For the reasons expressed below, the Court finds that no further response is required by Plaintiff.

Legal Standard

The Federal Rules of Civil Procedure generally allow for broad discovery, authorizing parties to obtain discovery regarding "any non-privileged matter that is relevant to any party's claim or defense." Fed. R. Civ. P. 26(b)(1). Also, "[f]or good cause, the court may order discovery of any matter relevant to the subject matter involved in the action." Id. Relevant information for discovery purposes includes any information "reasonably calculated to lead to the discovery of admissible evidence," and need not be admissible at trial to be discoverable. Id. There is no requirement that the information sought directly relate to a particular issue in the case. Rather, relevance encompasses any matter that "bears on" or could reasonably lead to matter that could bear on, any issue that is or may be presented in the case. Oppenheimer Fund, Inc. v. Sanders, 437 U.S. 340, 354 (1978). District courts have broad discretion to determine relevancy for discovery purposes. See Hallett v. Morgan, 296 F.3d 732, 751 (9th Cir. 2002). Similarly, district courts have broad discretion to limit discovery where the discovery sought is "unreasonably cumulative or duplicative, or can be obtained from some other source that is more convenient, less burdensome, or less expensive." Fed.

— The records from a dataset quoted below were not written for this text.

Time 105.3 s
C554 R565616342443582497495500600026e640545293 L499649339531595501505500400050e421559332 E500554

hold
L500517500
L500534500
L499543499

R. Civ. P. 26(b)(2)(C). Limits also should be imposed where the burden or expense outweighs the likely benefits. Id.

A party may request the production of any document within the scope of Rule 26(b). Fed. R. Civ. P. 34(a). "For each item or category, the response must either state that inspection and related activities will be permitted as requested or state an objection to the request, including the reasons." Id. at 34(b). The responding party is responsible for all items in "the responding party's possession, custody, or control." Id. at 34(a)(1). Actual possession, custody or control is not required. Rather, "[a] party may be ordered to produce a document in the possession of a non-party entity if that party has a legal right to obtain the document or has control over the entity who is in possession of the document. Soto v. City of Concord, 162 F.R.D. 603, 620 (N.D.Cal.1995).


By its terms, RFP No. 5 does not require the disclosure of the services ordered by customers or the pricing of those services. It only requires the production from relevant SLAs of statements in those SLAs regarding network reliability and redundancy, procedures regarding outages, and whether a customer has "protected" service. Other services provided to customers and pricing information for the services ordered is not required by the RFP.

While that is a sufficient basis on which to sustain Plaintiff's objection, the Court also agrees with Plaintiff that because it is relying solely upon a theory of loss of use, a theory accepted under California law, whether or not it lost revenue or actually had to rent substitute property is not relevant. (ECF No. 39-1 at 3-5). Defendant's reliance on cases from outside of California and applying the laws of other states is misplaced. Interestingly, one of the cases cited by Defendant actually supports Plaintiff's position. In MCI v. Patriot Engineering & Environmental, Inc., 487 F.Supp.2d 1029 (S.D. Ill. 2007), the court found that value for loss of use of a telecommunications cable is often measured by the reasonable rental value of the property in the market area. Id. at 1035. The court ultimately found that the measure used, which included a one-time fee for a yearly rental, was unreasonable. Id. at 1041.

Defendant also claims that Plaintiff did not live up to its agreement to produce the SLAs for the 39 customers identified as having lost service. Defendant asserts that only 31 were produced. Plaintiff claims that it produced 38 redacted SLAs and could not locate one after a diligent effort. This is sufficient.

Conclusion For the foregoing reasons, Plaintiff's objections to RFP No. 5 are sustained. Plaintiff need not respond further.